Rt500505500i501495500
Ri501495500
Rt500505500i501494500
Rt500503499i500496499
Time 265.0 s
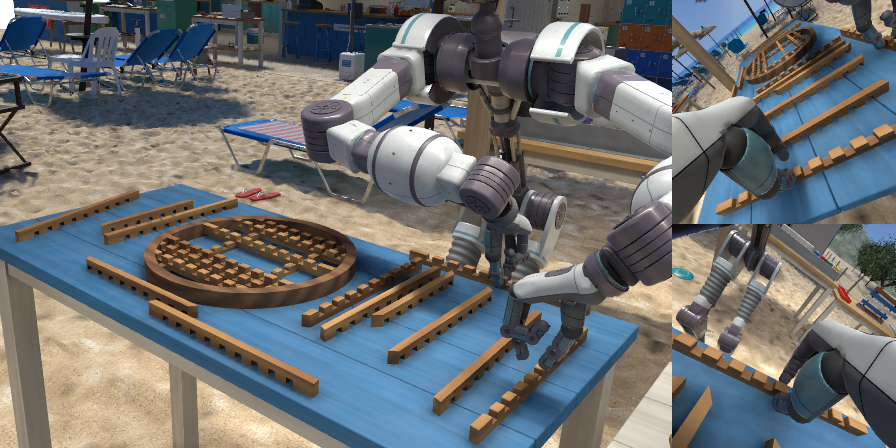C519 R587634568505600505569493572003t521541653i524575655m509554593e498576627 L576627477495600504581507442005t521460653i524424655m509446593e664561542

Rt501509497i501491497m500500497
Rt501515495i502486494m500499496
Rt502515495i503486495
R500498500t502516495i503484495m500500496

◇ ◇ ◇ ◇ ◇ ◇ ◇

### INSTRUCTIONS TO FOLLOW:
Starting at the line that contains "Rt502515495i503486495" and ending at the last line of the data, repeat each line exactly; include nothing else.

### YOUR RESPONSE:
Rt502515495i503486495
R500498500t502516495i503484495m500500496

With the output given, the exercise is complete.